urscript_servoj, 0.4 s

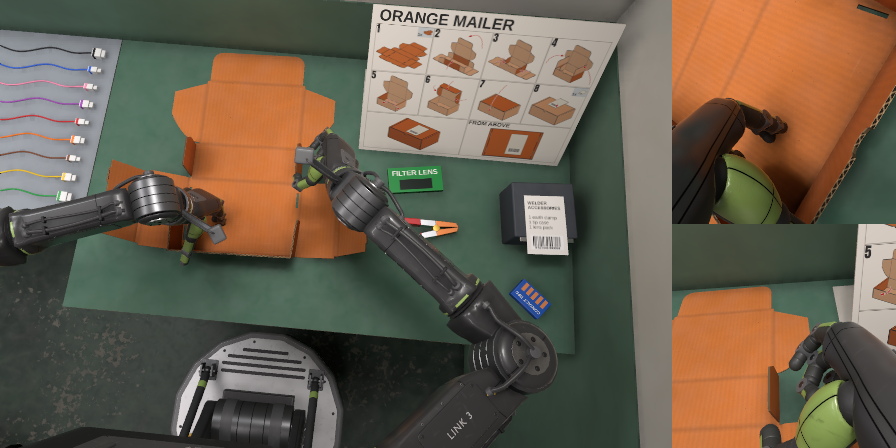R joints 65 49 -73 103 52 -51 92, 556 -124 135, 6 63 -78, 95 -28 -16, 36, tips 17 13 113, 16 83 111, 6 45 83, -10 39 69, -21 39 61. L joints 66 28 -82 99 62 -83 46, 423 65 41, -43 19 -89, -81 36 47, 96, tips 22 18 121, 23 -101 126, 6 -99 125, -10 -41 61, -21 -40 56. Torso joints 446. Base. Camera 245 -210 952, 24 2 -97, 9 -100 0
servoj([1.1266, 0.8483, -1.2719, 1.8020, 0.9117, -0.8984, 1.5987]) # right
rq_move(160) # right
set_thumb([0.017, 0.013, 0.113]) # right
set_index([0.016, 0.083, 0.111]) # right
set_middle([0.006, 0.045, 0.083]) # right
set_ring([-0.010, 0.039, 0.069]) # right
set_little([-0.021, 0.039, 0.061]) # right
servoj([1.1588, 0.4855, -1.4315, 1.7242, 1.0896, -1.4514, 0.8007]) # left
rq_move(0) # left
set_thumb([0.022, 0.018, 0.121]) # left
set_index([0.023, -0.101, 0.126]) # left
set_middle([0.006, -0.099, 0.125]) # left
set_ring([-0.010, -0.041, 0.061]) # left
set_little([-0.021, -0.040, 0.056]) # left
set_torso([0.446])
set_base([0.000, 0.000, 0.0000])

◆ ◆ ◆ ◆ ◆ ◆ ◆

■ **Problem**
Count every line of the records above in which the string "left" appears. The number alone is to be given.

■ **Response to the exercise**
7